I sat forward and finished the rest of my hoppy beer as an awkward silence fell over us like a bank of fog. The way it often did when what we both did for a living seemed to clash.
“I’m sorry if that came off a little severe,” I said, breaking the silence. “It’s just—”
“I know,” he said, sitting up. “You don’t want me getting involved in your stories.”
“I just don’t want to give anybody a reason to accuse either one of us of being unethical in our jobs,” I said. “You know? We’ve got to be careful.”
“I understand, Freddie.”
“No, no you don’t,” I said. “Sam, I…”
I trailed off, swallowing hard.
Tell him, I thought.
I struggled to find the words. Those three little words that had been on the tip of my tongue now for the last few weeks. The three little words that had yet to see the light of day.

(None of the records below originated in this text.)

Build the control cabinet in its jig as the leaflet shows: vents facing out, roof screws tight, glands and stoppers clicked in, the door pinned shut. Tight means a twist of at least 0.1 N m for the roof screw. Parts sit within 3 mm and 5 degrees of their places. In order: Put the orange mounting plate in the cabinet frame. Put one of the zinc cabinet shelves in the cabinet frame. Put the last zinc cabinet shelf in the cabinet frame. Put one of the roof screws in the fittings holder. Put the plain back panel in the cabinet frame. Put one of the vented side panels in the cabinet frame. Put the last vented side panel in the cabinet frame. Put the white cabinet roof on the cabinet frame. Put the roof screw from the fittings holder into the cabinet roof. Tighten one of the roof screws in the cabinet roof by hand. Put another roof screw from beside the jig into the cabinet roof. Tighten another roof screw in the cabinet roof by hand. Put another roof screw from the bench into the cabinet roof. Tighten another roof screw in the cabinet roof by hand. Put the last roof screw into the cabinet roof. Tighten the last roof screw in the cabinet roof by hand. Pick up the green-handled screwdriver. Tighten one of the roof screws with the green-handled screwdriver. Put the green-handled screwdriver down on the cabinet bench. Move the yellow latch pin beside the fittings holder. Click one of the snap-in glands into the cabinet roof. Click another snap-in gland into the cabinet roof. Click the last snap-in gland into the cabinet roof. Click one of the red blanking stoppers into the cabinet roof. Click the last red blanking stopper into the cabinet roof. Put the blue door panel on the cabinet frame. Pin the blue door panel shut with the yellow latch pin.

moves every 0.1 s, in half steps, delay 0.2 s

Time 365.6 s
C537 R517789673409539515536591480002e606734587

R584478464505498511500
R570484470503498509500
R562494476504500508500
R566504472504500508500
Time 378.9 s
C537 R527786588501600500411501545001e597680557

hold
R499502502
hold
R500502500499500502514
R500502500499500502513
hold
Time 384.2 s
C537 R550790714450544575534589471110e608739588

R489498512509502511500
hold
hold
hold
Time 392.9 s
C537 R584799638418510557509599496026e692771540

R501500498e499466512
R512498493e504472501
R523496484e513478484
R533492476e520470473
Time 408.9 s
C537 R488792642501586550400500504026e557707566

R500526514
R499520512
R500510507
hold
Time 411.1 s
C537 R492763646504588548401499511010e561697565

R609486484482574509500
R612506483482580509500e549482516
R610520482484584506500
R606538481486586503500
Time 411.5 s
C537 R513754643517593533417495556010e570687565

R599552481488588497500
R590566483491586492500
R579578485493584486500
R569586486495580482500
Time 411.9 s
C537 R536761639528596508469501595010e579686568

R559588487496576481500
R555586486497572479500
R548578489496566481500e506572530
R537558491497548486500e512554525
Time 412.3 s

I searched his dark eyes, hoping the phrase would come. But just like the times before, it stayed put.
“I’m sorry,” he said, looking off into the distance. “I think I was crazy to think we could sit out here in October. Maybe we should start heading back—”
“No,” I said. “Sam, I…”
There it was again. The roadblock. Like sand in my throat, the words just wouldn’t come through.
I looked at him, feeling dumbfounded by my own inability to express what I felt.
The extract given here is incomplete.